Please read the data sheet for in-depth information: http://www.medsafe.govt.nz/Profs/Datasheet/t/Tegretoltabsyrup.htm

Please read the data sheet for in-depth information: http://www.medsafe.govt.nz/Profs/Datasheet/p/phenytoininj.htm  

Some horse owners have tried the drug with good results for a period of three months, other had short lived results. All in all the feed back is rather negative. Colicky horses were reported by full dosage and lowered dosages.

Horses should be blood testes before and during usage of these drugs, high risk of liver damage, high toxic drugs! 

It is no cure, it is a pain reliever! The horse will re-start to headshake the soon the drug is stopped

Headshaking in horses: possible aetiopathogenesis suggested by the results of diagnostic tests and several treatment regimes used in 20 cases.

Newton SA, Knottenbelt DC, Eldridge PR.

Department of Animal Husbandry and Veterinary Clinical Sciences, University of Liverpool, South Wirral, UK.

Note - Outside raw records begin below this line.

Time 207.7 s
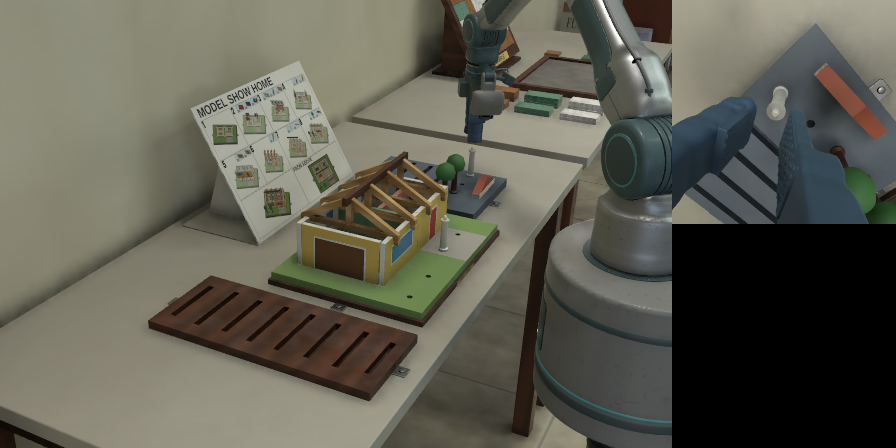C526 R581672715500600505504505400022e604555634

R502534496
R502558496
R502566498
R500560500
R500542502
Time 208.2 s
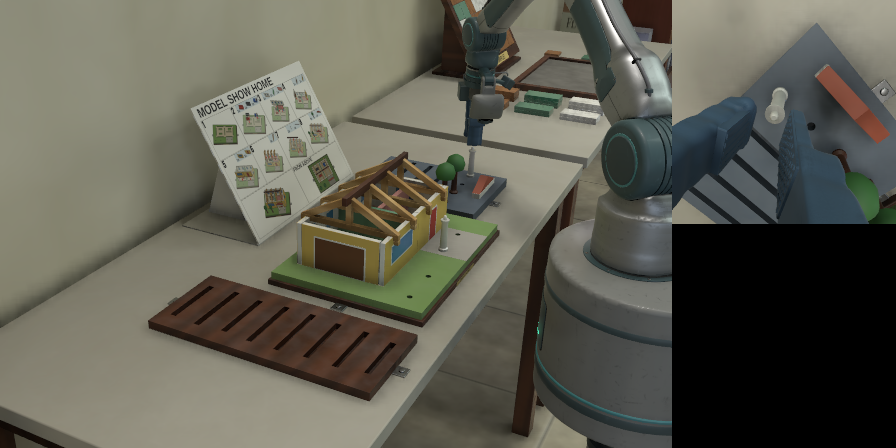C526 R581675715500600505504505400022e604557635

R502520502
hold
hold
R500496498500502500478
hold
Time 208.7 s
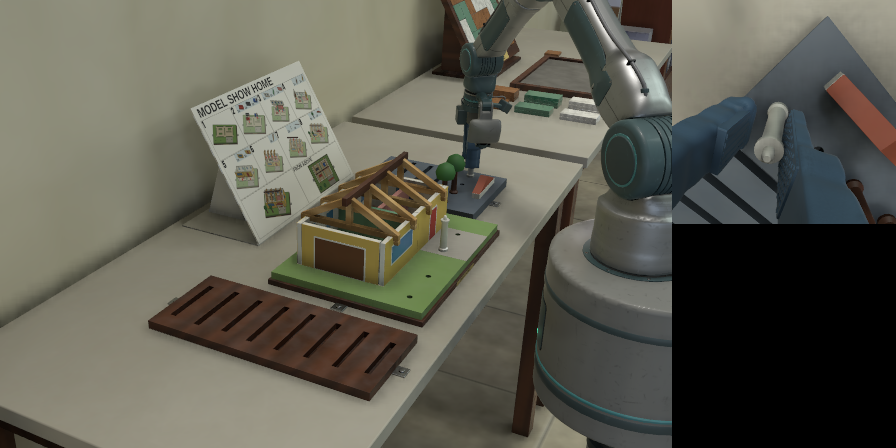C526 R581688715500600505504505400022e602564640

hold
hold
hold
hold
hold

Twenty mature horses with typical headshaking of 2 week-7 year duration were studied. Clinical examinations included radiography of the head and nasopharyngeal endoscopy. All were assessed at rest and at exercise, both before and after fitting an occlusive nasal mask, application of tinted contact lenses and the perineural anaesthesia of the infraorbital and posterior ethmoidal branches of the trigeminal nerve. Infraorbital anaesthesia had no effect in 6/7 cases but 11/17 (65%) cases showed a 90-100% improvement following posterior ethmoidal nerve anaesthesia. Tinted contact lenses had no apparent long-term benefit, although 2 cases showed a transient improvement. We found no other evidence to suggest a photic aetiology in the current series of cases. Treatment regimens based on the results of the diagnostic investigative methods included sclerosis of the posterior ethmoidal branch of the trigeminal nerve. This was effective in some cases but the benefits were temporary. Cyproheptadine alone was ineffective but the addition of carbamazepine resulted in 80-100% improvement in 80% of cases. Carbemazepine alone was effective in 88% of cases but results were unpredictable at predefined dose rates. The positive response to carbamazepine, combined with the clinical features is consistent with involvement of the trigeminal nerve, particularly the more proximal branches such as the posterior ethmoidal nerve. Headshaking has some clinical features in common with trigeminal neuralgia in humans. As a result of the findings detailed in this paper, we conclude that a trigeminal neuritis or neuralgia may be the basis of the underlying aetiopathology of equine headshaking. Initial observations of the positive response of headshakers to carbamazepine therapy is encouraging. However, future studies will include a more detailed investigation of dosages, duration of effectiveness (in some cases it appears short-lived) and other effects. In practice there is a realistic possibility of controlling but not curing headshaking with carbamazepine therapy at the present time. Other future investigations will include details of the functional anatomy of the trigeminal nerve and the role of the P2 myelin protein in headshaking and other neurological disease.